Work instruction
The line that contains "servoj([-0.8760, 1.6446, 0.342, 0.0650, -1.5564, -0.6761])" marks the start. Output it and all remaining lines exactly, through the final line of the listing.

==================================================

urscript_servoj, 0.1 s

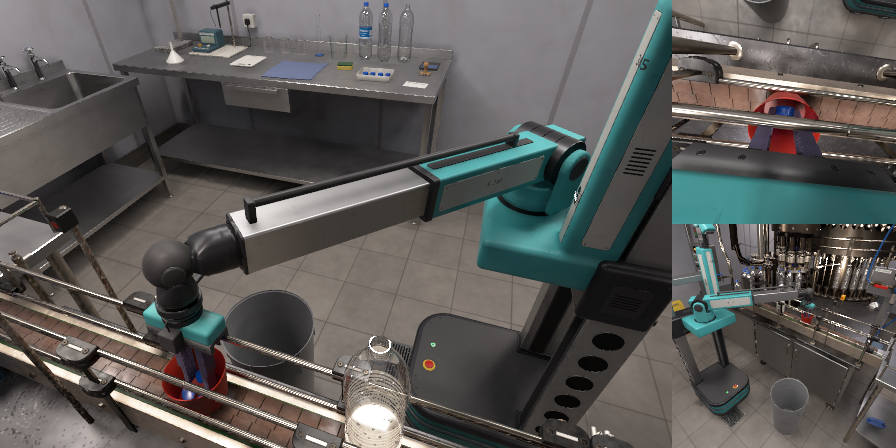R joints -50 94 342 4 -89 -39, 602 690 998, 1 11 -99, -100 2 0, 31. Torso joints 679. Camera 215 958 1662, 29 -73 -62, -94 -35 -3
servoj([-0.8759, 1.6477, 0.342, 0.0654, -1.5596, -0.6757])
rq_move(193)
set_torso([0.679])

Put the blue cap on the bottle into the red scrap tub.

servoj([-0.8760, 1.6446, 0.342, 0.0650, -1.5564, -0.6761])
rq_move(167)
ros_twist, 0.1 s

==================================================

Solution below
servoj([-0.8760, 1.6446, 0.342, 0.0650, -1.5564, -0.6761])
rq_move(167)
ros_twist, 0.1 s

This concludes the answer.